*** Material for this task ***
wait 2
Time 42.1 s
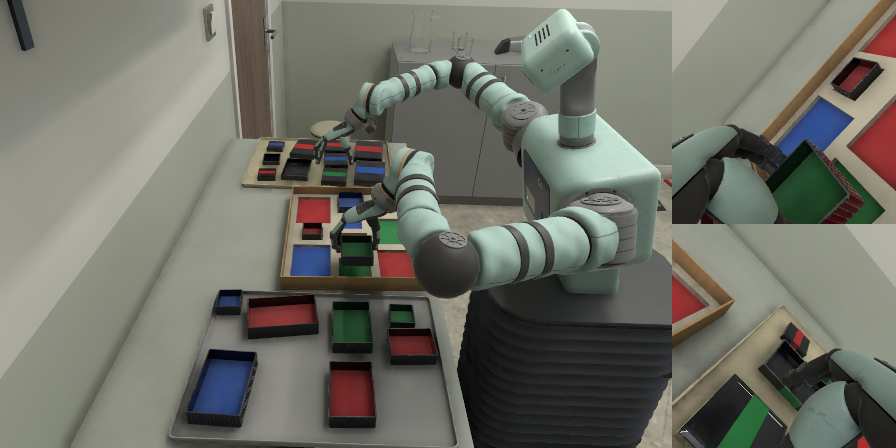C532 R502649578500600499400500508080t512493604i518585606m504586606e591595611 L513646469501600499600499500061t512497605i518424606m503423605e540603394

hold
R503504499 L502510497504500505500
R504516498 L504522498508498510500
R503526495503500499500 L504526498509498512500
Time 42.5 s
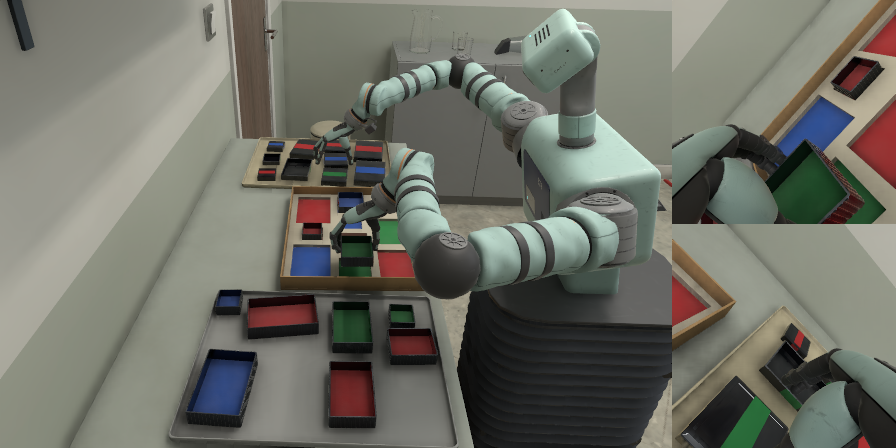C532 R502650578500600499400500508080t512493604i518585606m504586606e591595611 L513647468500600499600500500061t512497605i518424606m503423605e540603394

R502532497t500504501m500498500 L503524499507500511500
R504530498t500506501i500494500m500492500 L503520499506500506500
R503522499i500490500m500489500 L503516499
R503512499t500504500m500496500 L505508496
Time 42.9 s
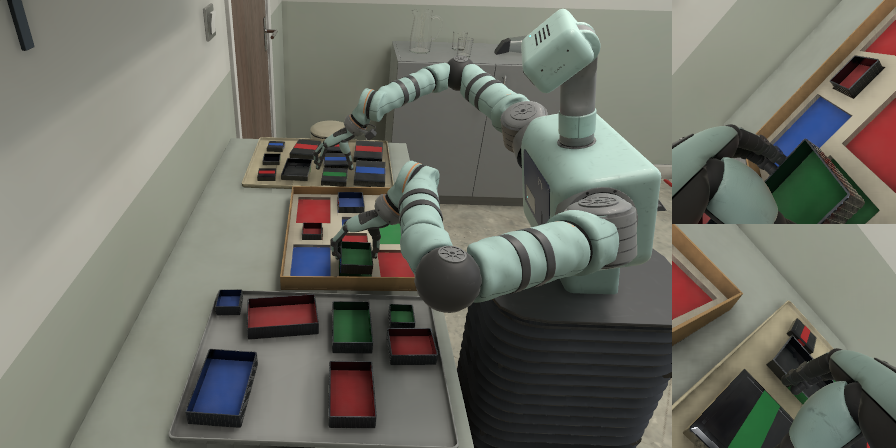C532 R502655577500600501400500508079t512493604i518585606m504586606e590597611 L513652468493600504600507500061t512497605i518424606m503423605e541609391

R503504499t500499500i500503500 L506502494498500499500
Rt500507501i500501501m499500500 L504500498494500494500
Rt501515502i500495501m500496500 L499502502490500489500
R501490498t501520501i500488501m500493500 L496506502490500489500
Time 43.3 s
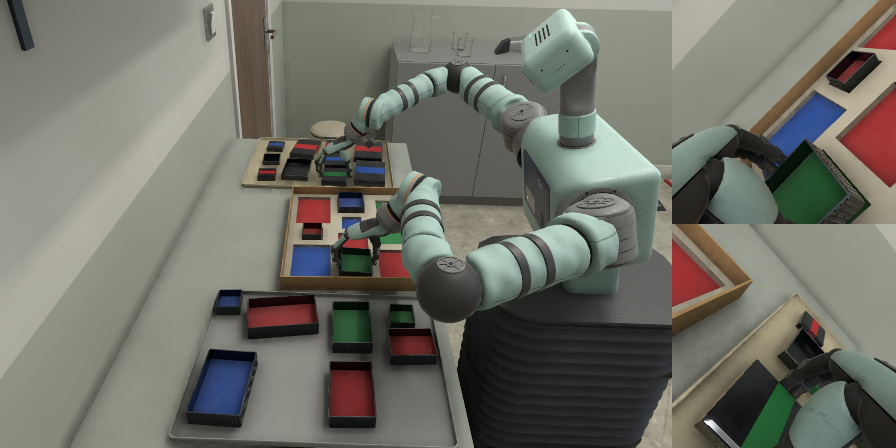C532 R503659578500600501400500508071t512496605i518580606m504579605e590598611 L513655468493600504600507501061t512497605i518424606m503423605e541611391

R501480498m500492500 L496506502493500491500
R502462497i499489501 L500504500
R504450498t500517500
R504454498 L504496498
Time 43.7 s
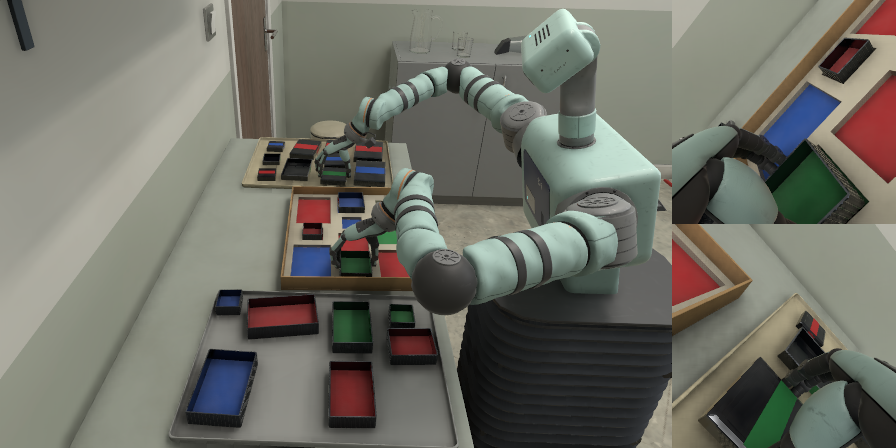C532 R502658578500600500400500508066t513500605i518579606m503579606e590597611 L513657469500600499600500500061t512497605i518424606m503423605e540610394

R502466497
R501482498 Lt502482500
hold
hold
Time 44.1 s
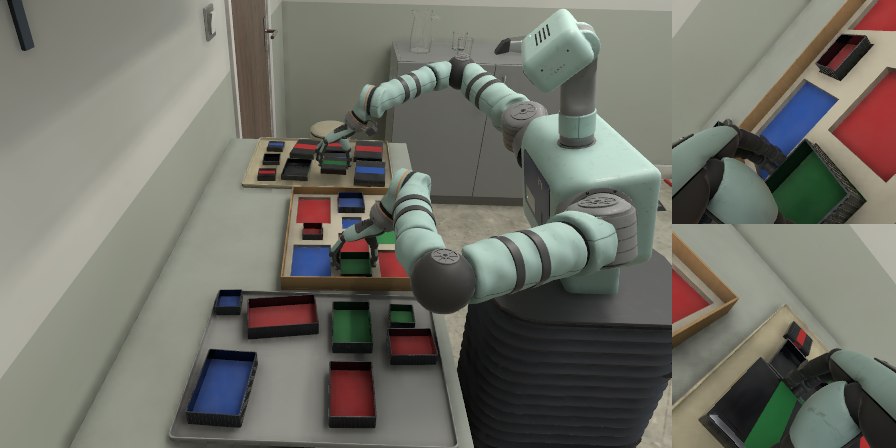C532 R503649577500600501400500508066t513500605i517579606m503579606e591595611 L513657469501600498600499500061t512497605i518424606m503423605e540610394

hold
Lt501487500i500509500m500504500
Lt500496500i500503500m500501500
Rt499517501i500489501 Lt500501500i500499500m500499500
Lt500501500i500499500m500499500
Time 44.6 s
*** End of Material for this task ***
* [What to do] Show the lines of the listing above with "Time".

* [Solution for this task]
Time 42.1 s
Time 42.5 s
Time 42.9 s
Time 43.3 s
Time 43.7 s
Time 44.1 s
Time 44.6 s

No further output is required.